E) Les élèves des établissements (écoles, etc.) ont-ils été contraints à quelques travaux manuels ?
Non

F) Quelle a été en général l’attitude des soldats à l’égard des enfants ? des enfants à l’égard des soldats (lapsus dans le texte)
C’était surtout indifférence réciproque. Jamais un soldat allemand n’a malmené un enfant, je les ai vus plusieurs fois partager leur pain avec des gamins solliciteurs (nous avons eu faim … et mangé du très mauvais pain dont les bêtes ne voulaient pas)
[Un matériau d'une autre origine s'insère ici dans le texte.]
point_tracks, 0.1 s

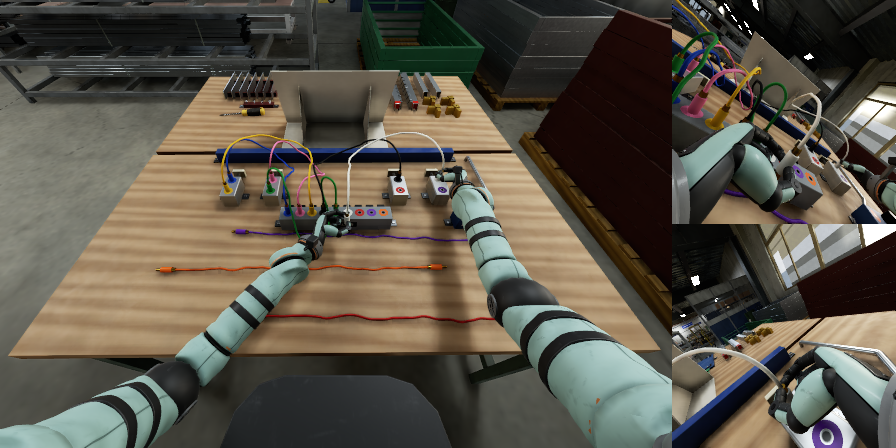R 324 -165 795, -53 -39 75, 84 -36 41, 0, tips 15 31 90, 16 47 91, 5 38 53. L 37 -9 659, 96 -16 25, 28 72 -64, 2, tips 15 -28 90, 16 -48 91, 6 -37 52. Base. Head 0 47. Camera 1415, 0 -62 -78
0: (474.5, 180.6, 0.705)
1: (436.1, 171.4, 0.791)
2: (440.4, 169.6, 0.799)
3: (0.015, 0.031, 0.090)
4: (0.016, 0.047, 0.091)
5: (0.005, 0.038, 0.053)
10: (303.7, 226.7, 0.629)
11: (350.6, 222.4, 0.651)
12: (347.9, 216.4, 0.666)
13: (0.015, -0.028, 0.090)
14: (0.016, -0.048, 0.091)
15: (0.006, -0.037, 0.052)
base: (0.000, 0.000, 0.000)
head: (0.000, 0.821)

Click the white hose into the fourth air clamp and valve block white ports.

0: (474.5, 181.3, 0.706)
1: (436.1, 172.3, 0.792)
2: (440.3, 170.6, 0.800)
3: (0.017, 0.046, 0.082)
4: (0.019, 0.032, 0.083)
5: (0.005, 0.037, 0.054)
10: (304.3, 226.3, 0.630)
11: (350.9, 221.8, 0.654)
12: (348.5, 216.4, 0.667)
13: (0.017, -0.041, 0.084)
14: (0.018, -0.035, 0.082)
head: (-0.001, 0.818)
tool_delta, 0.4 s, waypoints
G) Le séjour des troupes allemandes a-t-il influé en quelques sorte sur le parler local ?
Non, je n’entends jamais un seul mot allemand
Observation - je crois utile de citer le fait suivant :
Les officiers bavarois s’avisèrent une fois de photographier les enfants les plus pauvres recevant des Allemands du pain et un bol de chocolat … sans doute pour faire ressortir leur générosité à l’égard des petits affamés français.
Mes plus grandes élèves vinrent me dire ensuite fièrement comment elles avaient échappé à leurs avances …


Territoire occupé par l’armée anglaise - Généralité et rapports des troupes avec la population scolaire

a) Quelles sont les troupes alliées qui ont occupé votre village ?
Les Anglais

b) S’est on battu dans votre région ? A quelle date ?
Du 13 au 23 Octobre 1918

c) Voyez-vous quelques particularités à noter touchant l’attitude des soldats alliés à l’égard des enfants ? des enfants à l’égard des troupes ?
Non – Les Anglais se montraient très généreux avec la population, se privant pour lui procurer de la nourriture, les enfants, les garçons surtout étaient très assidus auprès des cuisines

d) Le séjour des troupes alliées ou indigènes a-t-il influé sur le parler local ?
Non, il n’y eut pas d’ailleurs d’autres indigènes que les Annamites et pendant peu de jours.